Em um país que já não tem o hábito de ler qualquer coisa, nem mesmo romances, digamos, convencionais, publicar textos de peças teatrais soa como aventura quixotesca. Mas é isso que Isabel Diegues vem fazendo à frente da Cobogó. Desde a criação da editora, em 2008, já foram cerca de vinte títulos publicados, sempre fugindo dos cânones: a ideia é privilegiar o teatro contemporâneo, com ênfase em autores brasileiros (já foram lançadas peças de Pedro Brício, Daniela Pereira de Carvalho, Julia Spadaccini, Pedro Kosovski e Daniele Avila Small, entre outros). O mais recente trabalho da editora nessa seara foi a publicação de três peças encenadas pela Cia OmondÉ: Nem Mesmo Todo o Oceano, adaptação da obra de Alcione Araújo por Inez Viana, Os Mamutes e Infância, Tiros e Plumas, ambas de Jô Bilac.
O blog conversou com Isabel sobre a empreitada. Confira:
Como surgiu a ideia de publicar textos teatrais?

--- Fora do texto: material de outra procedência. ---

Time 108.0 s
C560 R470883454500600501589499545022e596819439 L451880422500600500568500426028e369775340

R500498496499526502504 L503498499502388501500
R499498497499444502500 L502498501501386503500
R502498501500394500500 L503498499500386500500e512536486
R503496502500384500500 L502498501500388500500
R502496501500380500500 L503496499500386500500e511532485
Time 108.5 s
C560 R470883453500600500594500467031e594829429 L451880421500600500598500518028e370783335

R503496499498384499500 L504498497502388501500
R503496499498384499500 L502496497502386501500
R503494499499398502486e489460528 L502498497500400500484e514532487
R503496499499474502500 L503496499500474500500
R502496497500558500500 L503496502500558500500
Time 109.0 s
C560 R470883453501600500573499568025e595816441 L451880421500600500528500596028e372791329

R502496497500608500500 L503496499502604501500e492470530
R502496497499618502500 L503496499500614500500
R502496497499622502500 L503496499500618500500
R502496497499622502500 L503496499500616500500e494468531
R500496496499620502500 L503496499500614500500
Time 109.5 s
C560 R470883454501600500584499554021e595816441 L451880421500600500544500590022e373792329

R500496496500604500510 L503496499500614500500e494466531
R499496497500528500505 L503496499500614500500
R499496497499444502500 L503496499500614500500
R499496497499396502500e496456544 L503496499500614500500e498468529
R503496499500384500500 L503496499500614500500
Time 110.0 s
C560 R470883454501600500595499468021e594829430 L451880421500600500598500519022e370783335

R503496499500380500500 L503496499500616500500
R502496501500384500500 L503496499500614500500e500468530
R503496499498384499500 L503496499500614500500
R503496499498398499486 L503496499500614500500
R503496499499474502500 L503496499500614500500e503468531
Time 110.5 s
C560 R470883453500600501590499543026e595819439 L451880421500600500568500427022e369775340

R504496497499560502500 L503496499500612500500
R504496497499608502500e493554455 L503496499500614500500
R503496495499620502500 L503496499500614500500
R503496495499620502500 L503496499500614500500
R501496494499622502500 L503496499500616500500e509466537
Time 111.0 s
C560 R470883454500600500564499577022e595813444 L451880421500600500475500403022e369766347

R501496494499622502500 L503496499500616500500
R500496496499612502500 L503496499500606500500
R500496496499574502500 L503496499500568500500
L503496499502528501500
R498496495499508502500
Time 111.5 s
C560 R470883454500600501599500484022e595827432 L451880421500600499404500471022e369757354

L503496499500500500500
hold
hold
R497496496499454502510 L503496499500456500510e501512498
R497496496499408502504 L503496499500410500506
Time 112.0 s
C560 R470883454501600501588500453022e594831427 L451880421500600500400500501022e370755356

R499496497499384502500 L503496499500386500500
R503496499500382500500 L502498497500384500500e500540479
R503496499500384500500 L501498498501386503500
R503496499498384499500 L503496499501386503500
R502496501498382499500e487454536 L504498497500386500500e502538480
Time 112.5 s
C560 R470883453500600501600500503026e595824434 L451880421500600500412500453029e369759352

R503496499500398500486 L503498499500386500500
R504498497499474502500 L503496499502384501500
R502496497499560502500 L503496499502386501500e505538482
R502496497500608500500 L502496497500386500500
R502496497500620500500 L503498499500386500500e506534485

A ideia da coleção surge de uma vontade de pensar a escrita teatral em contraponto ao texto literário. Surgiram, nos últimos anos, diversos novos autores escrevendo para teatro, alguns deles apenas dramaturgos, mas outros eram também diretores e atores bastante potentes. Muitas dessas peças eram escritas ao longo dos ensaios, por autores que trabalhavam especificamente com companhias. E essas particularidades da escrita teatral muito me interessaram. Pensando num teatro carioca, no começo do projeto, assistindo às peças e conversando sobre essa força que surgia por aqui, deu vontade de pensar tantos modelos de escrita, tantos caminhos que o teatro vinha traçando. E, acima de tudo, pensar o papel do texto para as peças. Queria provocar a reflexão sobre algumas questões. O que faz um texto precisar da encenação ou prescindir dela? O que de uma peça já está no texto e o que é construído pelo encenador e pelos atores? O que pode e/ou deve ser transgredido quando o texto vira fala e ação? Como indicar os caminhos da encenação no texto? Que espaços existem de construção a partir do texto? E tantas outras ideias que dizem respeito a essa relação do texto com a encenação. Além de tudo isso, queria fazer essas peças circularem onde elas não chegam encenadas, queria poder levar um teatro contemporâneo pra dentro das escolas e universidades. E ampliar o estudo do teatro para além dos textos de Nelson Rodrigues, Shakespeare, Beckett, Brecht, Vianninha e outros poucos que são publicados no Brasil. Há uma imensidão de modos de se pensar e fazer teatro para além dos clássicos e do senso comum e circular esses textos é uma oportunidade de ampliar essas ideias.
Como tem sido a receptividade a essa linha de publicações?
Fizemos já vinte títulos de teatro e esses livros são festejados por todos que conhecem a coleção. Estão nas principais livrarias dos grandes centros, mas ainda não temos o hábito de ler teatro no Brasil. Bem, infelizmente não temos o hábito de ler de todo. Assim, o lugar em que esses livros circulam com mais potência é nas portas dos teatros, junto às peças e às companhias que os levam em temporada.
Como é feita a seleção de quais peças serão publicadas?
Hoje damos preferência à publicação de peças que estejam em cartaz ou prestes a estrear. Porque é nos teatros que os livros melhor circulam. Escolhemos as peças a partir de um conselho editorial da Cobogó, levando em conta a qualidade dos textos, e, como disse antes, a possibilidade da peça circular, levando consigo o livro. Também levamos em conta se a peça faz parte do repertório de uma companhia de teatro. O que faz com que a peça tenha uma vida longa.
Textos teatrais parecem ser de interesse apenas de um nicho bem específico. De que forma isso foi levado em conta na decisão de investir na publicação de peças?
A Cobogó publica livros sobre arte e cultura contemporâneas, nas áreas de artes visuais, música, teatro, cinema, etc. O teatro interessa a muita gente e acreditamos que deveria ser muito mais difundido. No Canadá, por exemplo, os textos de teatro são lidos em escolas para incentivar o gosto pela leitura. Por serem textos que podem ser lidos em grupo, tornam a experiência do coletivo mais um ingrediente no incentivo à formação de leitores. Aqui poderia acontecer o mesmo e certamente o número de jovens interessados em ler aumentaria e muito.
Como é a sua relação pessoal com o teatro? Você é uma espectadora assídua?
Tenho o maior interesse pela teatro. Vejo sempre que posso. Muito menos do que gostaria. Trabalho muito e acabo tendo pouco tempo pra tudo que gostaria de ver. E as peças hoje em dia ficam muito pouco tempo em cartaz. E adoro, em especial, ler teatro.